Collaborative Research: CDS&E: Data-driven next-generation Lagrangian models for swarms of deforming and interacting droplets
University Of South Carolina At Columbia, Columbia SC
Investigators
Abstract
Sprays are formed by breaking down a liquid into tiny droplets, enabling a wide range of practical applications from fuel injection in engines to efficient cooling systems. It is important to be able to predict how droplets in sprays deform and move while interacting with each other and the surrounding airflow. However, accurately predicting the behavior of large numbers of droplets in sprays is challenging due to the immense computational power required. By using advanced computer simulations to create detailed datasets and applying machine learning, this project will improve predictions of spray behavior. These improvements could help scientists and engineers design more efficient engines, better cooling technologies, and innovative solutions to reduce environmental pollution. The project also supports education by engaging high school students in science and engineering careers through workshops at engineering summer camps.

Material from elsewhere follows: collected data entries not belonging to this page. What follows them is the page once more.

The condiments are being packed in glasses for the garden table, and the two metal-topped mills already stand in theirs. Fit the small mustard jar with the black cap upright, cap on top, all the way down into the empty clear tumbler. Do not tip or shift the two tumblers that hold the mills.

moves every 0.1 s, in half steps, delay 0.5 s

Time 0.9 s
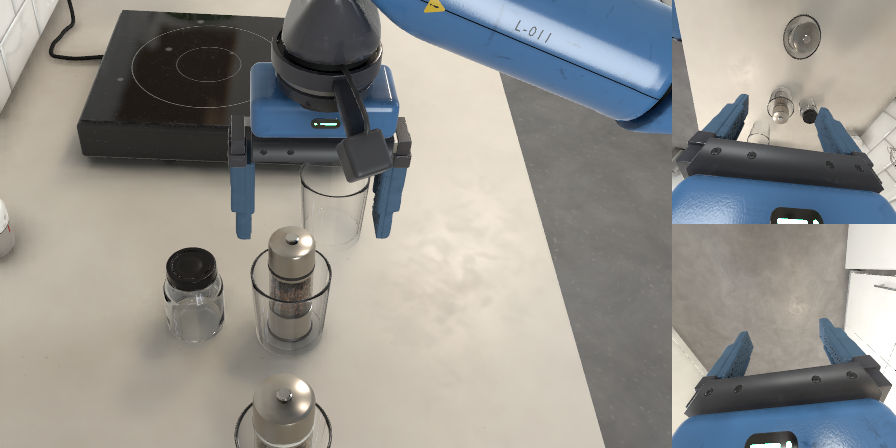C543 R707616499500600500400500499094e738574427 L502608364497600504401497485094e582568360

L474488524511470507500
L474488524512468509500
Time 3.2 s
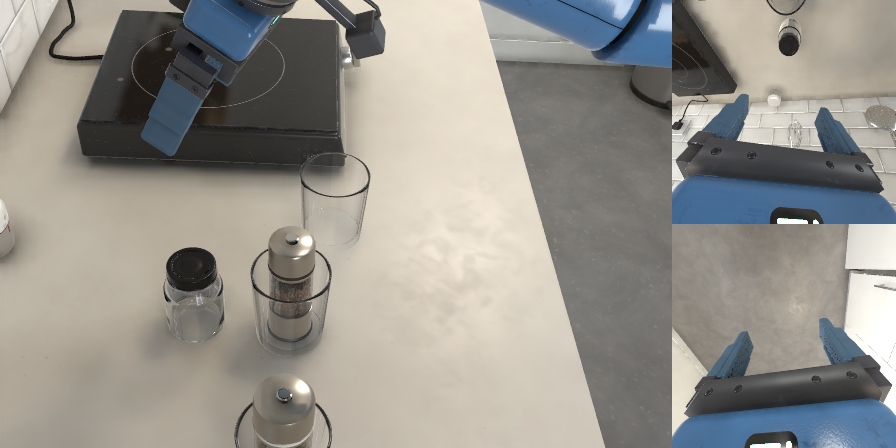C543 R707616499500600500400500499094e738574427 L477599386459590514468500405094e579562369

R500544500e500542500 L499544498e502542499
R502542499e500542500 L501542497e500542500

The project will employ the Basilisk multiphase flow solver to perform high-fidelity simulations of droplet swarms in gas flows, generating a comprehensive dataset across a wide range of key parameters, including droplet volume fraction, Reynolds, and Weber numbers. A novel machine-learning model, based on a graph convolutional network, will be developed to capture how individual droplets and their interactions influence deformation and forces. This model ensures consistency with physical principles, such as maintaining symmetry in motion and orientation. The project will also use SHapley Additive exPlanations (SHAP) analysis to interpret the machine-learning model, identify the most important factors, and create simpler models for faster predictions. The resulting models will be made publicly available, enabling researchers to improve spray simulations in applications like combustion and spray cooling. This award is expected to advance computational fluid dynamics and provide practical benefits for many industrial applications. This award reflects NSF's statutory mission and has been deemed worthy of support through evaluation using the Foundation's intellectual merit and broader impacts review criteria.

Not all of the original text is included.